Picture

Ted Hart

I’m a senior data scientist in silicon valley and adjunct faculty at the University of Vermont. I build things for data: things that process it, parse it, visualize it, and analyze it. I like my beer cold, my snow deep, my mountains high, and my data open. I am a recovering academic.

Ted Hart

-

ecologist / data scientist / developer

How I learned stop worrying and love testing

Ahhh...Testing, the flossing of software development. Everybody knows they should do it, but so few of us do. And just like not flossing (or not eating your broccoli) it eventually comes back to haunt you in the end. I am even worse for not testing. I've stood in front of rooms full of software carpentry students and proselytized the virtues of unit testing but never done it in any meaningful way until my newest software project.. As a scientist who masquerades as a developer, here is how I learned to love testing and how I think it is useful in almost every situation where code is involved.
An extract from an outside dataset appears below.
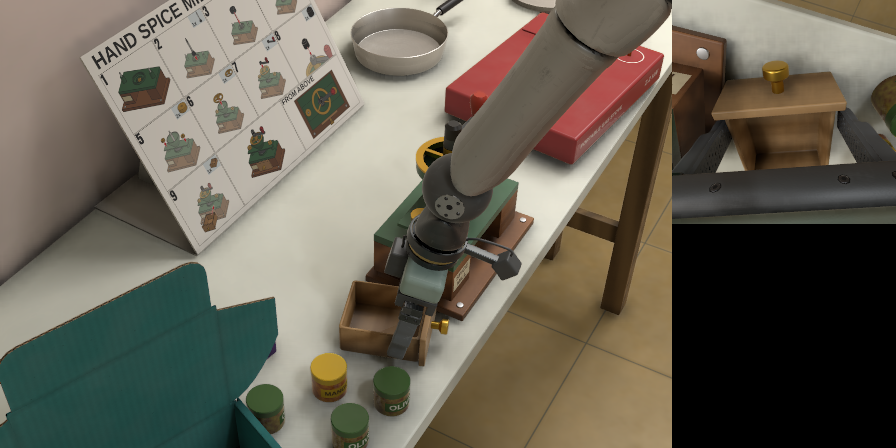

You test already you just don't know it

Well, at least I'd bet you do. At it's heart a test is a way of making sure your code does what you think it does. Maybe you step through that for loop once or twice to make sure it does what you think. Or you run that algorithm with a simple use case you can calculate on paper and verify. If you're like me, you probably do this throughout your coding process, mentally keeping track of what works. The downfall of this is that our brains aren't really great for keeping track of this at any scale (that's why we're using computers right?). I call these "sanity check tests". You do them to make sure your answers are sane and plausible.
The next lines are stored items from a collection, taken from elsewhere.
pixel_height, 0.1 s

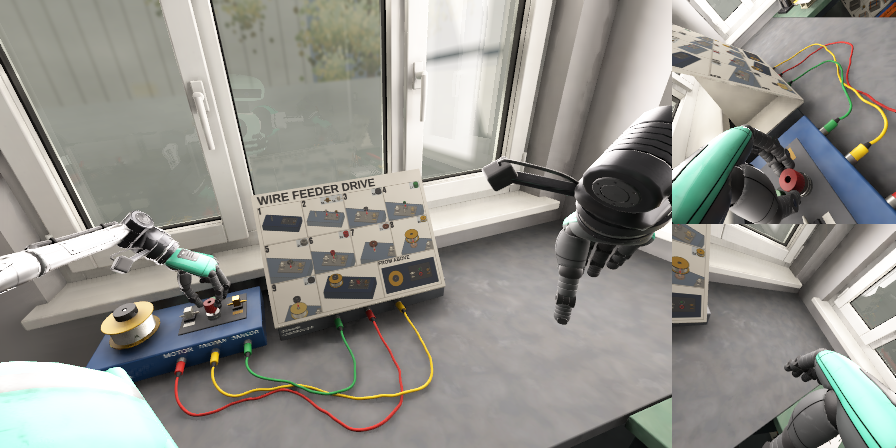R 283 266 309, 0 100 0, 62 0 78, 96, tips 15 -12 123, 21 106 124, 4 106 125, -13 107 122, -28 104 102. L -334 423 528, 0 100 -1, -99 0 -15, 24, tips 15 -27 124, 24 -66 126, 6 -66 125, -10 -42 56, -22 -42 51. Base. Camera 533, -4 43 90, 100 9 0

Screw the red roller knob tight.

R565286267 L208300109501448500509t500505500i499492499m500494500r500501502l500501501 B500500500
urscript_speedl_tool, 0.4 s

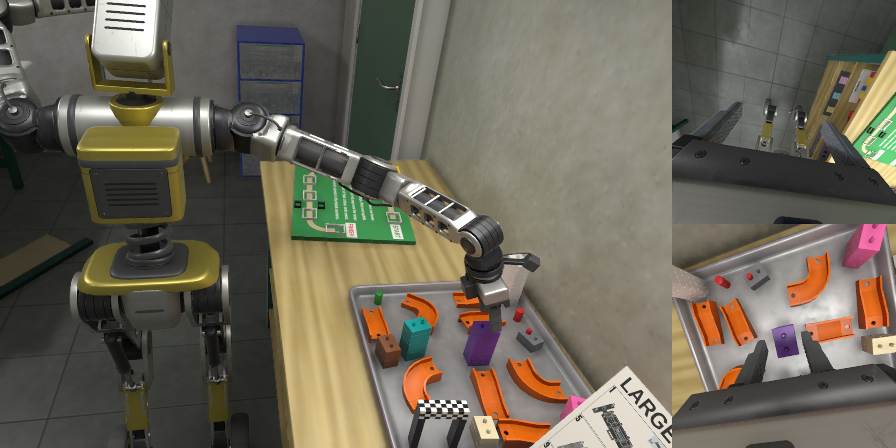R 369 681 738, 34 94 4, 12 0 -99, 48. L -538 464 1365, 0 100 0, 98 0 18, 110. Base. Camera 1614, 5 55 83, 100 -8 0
Get flat abs from just 15 minutes of testing a day

Ok, probably not. But my point is that testing actually doesn't take that long, or so I discovered. Now you might think, 'well the prior ad-hoc testing in my head I've been doing is fine, why take the time to write more code?'. To begin with, it actually doesn't take that much more time. In fact it probably takes less. If your projects are small, you may think it's not worth the time to write tests. I'd answer: small projects, small tests. So even less time needs to be spent writing tests. Furthermore I'd wager that the tests you write will take you less time in the end than having to constantly re-run your ad-hoc "sanity check tests".

In testing size matters

Size matters in testing. The bigger your code base, the more complex it is likely to be. More interacting parts means more dependency, which means that a "distant" change could result in breaking an unexpected part of your code. Therefore in your mental testing, if you forget to run a certain test after going back to edit a piece of code. You can quickly see how complex this can become. But code complexity is just one way that size matters. Perhaps more importantly the size of your group matters. Most scientists don't work in large collaborations on code, but instead build code to analyze their own data. But the virtues of testing really shine through when you have multiple people working on a repository. Working on EcoSimR there were just a couple other collaborators. However on multiple occasions changes they pushed caused tests to fail. This meant quick fixes and faster coding.

My romance with testing

Testing definitely means more work up front. The bigger the project, the more this pays off. The small mental tests you do are more manageable the smaller the project so there's less incentive to write formal tests. Going into writing EcoSimR I knew I should write tests because the project was big, it had multiple collaborators, and it was a rewrite of a project that already had a sizeable user base. What I discovered was that testing was more than just a perfunctory exercise, it really sped up the coding process. Secondly, it really didn't take that long. Packages like testthat and nose make testing intuitive and quick. Therefore even on a small project I think it makes sense now. After this experience I plan on writing a lot more tests.